State ex rel. Martin v. Doyle

38 Wis. 92 | Wis. | 1875

Ryan, C. J.

It is unnecessary to pass upon the grave questions suggested on the argument, whether the legislature had power to pass chapters 243 of 1878, and 152 of 1874, submitting the relator’s claim to the final arbitrament of commissioners, approved by the secretary of state, and making the amount of an appropriation of public money dependent on the determination of persons not constitutional officers; and how far such a submission is in conflict with sec. 27, art. IV of the constitution : or with sec. 2, art. VII (Att'y Gen. v. McDonald, 3 Wis., 805; Gough v. Dorsey, 27 id., 119); or with sec. 2, art. VI (State v. Hastings, 10 id., 525).

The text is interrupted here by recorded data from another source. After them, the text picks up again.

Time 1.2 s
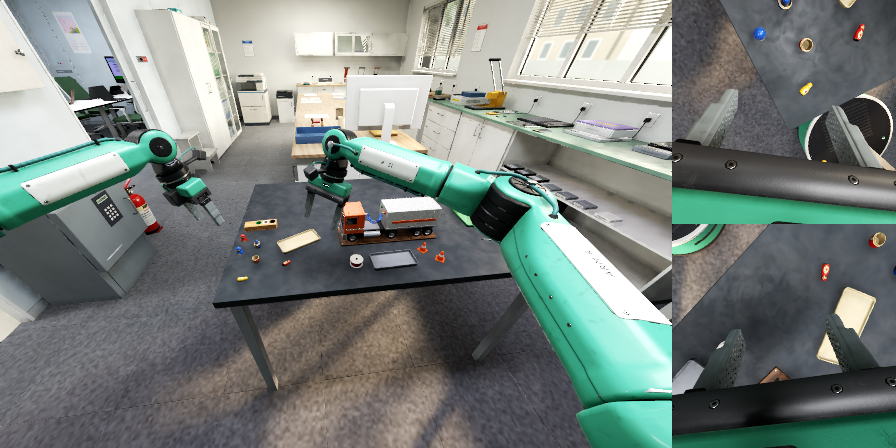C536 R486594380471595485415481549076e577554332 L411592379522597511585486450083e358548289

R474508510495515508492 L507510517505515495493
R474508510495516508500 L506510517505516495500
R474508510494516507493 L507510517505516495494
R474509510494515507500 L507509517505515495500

For, conceding the power of the legislature, there appears to us to be no doubt that the true construction of sec. 2 of the act of 1873 makes the report of the commissioners dependent for validity on the approval of the secretary of state, and does not authorize payment of the amount reported without such approval. The terms of the section are express and positive that, upon the filing of the report with the secretary, “ on his *99approval thereof, he shall draw his warrant,” etc. It is not claimed that the payment is authorized by any general statute, and, without the approval of the secretary, there is no authority for it in this act.

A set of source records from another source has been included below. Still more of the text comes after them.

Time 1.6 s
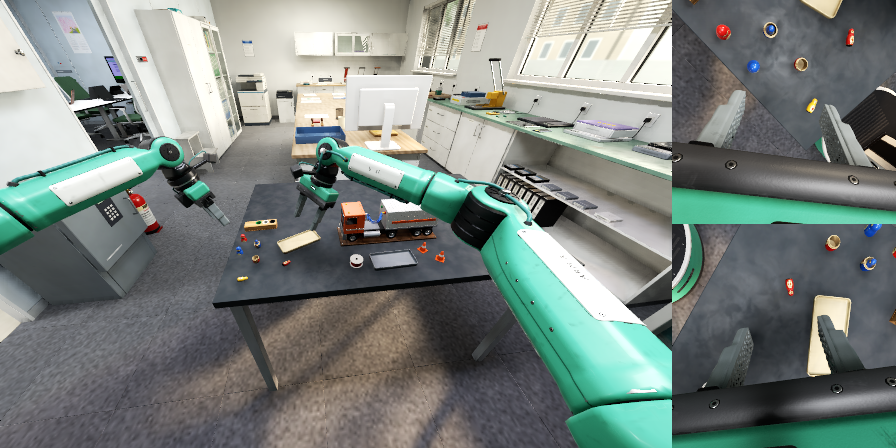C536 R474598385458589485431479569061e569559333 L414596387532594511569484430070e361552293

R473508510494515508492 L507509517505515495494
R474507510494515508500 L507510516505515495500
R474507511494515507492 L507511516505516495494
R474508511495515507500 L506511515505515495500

We can see no ground for holding that the act of 1874 dispenses with the secretary’s approval. .That act relates solely to the duty of the commissioners. If we could hold it as doing away with the secretary’s approval, we do not see how that could aid the relator. Eor the power to approve and to pay in the act of 1873, is so connected and dependent in terms, that a constructive repeal of part would appear to carry with it the whole. But there is no conflict between the two provisions, which are in entire harmony.

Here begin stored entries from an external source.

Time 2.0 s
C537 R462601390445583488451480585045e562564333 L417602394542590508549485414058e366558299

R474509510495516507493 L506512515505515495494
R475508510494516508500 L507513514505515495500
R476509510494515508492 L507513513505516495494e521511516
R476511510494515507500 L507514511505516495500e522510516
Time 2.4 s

It was argued for the relator, that the approval required by the act is merely formal, giving the secretary no discretion; that the legislature had provided for the liquidation of the amount otherwise ; and that, when so liquidated, it was oh the footing of a sum certain appropriated by law, which it was the duty of the secretary, without discretion, to audit. We cannot bring ourselves to believe that the legislature so intended. In practice, the secretary audits all appropriations, which _ are paid only on his warrant. But the legislature does not, therefore, mate positive and specific appropriations subject in terms to his approval. Such language is not usual; and when used, it must be with a purpose, to which it is our duty to give effect. It must be intended to mean something more than mere form. And it appears to us that the intention is not far to seek. Here was, to say the least, an unusual and dangerous mode of appropriation. It seems wise to have made it subject to the discretion of the auditing officer of the state. And we cannot but hold that, in providing for his approval as a condition of payment, the legislature intended, for the protection of the state, to confer upon that officer power to control the payment, by his approval or disapproval of the amount reported. *100The secretary approved the report as to part of the amount, and refused to approve it as to other part. Whether or not he mistook his power in doing this, certain it is that he could not bind the state beyond his actual approval. His approval of part cannot operate against the state as an approval of the whole, or bar the state from insisting on his refusal to approve the rest. The part approved has been paid. The part of which we are asked to enforce payment by this wfit, has not been approved. We surely cannot compel the secretary to pay against his disapproval what is in terms payable only' on his approval.

For these reasons, the motion to quash the alternative writ must prevail.

By the Court. — Motion granted, and writ quashed.